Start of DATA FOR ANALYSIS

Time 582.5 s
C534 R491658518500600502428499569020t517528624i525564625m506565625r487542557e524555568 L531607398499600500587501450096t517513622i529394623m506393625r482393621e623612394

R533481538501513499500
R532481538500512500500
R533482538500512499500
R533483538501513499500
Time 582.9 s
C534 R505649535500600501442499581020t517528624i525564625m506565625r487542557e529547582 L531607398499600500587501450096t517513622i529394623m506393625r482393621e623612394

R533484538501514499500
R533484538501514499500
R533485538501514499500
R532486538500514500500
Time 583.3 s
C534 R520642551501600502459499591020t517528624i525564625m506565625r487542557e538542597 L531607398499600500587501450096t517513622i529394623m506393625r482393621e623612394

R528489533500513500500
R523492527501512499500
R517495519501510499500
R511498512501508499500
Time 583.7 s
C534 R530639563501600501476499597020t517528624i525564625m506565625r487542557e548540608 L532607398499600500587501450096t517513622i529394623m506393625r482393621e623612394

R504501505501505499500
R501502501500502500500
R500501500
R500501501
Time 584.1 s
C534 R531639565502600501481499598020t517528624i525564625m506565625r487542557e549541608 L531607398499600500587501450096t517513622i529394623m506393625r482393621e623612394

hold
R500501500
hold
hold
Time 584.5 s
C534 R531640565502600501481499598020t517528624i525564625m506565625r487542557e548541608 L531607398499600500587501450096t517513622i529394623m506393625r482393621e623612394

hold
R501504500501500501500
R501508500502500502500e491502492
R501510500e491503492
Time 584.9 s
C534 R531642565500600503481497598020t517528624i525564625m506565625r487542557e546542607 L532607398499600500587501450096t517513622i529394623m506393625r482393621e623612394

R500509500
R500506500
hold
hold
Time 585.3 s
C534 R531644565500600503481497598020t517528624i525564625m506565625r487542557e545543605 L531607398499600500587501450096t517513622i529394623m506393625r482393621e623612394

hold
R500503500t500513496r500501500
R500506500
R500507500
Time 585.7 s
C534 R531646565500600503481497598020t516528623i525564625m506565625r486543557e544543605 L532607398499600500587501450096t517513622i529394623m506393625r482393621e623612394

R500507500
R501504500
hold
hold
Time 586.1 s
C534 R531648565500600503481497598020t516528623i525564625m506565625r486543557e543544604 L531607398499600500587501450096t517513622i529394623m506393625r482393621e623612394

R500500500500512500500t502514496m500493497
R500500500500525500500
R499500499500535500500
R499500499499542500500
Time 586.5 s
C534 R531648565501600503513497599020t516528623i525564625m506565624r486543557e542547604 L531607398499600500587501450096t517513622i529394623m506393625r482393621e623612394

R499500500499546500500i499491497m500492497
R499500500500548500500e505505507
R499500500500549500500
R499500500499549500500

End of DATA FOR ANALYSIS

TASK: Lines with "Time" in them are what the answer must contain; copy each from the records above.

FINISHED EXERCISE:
Time 582.5 s
Time 582.9 s
Time 583.3 s
Time 583.7 s
Time 584.1 s
Time 584.5 s
Time 584.9 s
Time 585.3 s
Time 585.7 s
Time 586.1 s
Time 586.5 s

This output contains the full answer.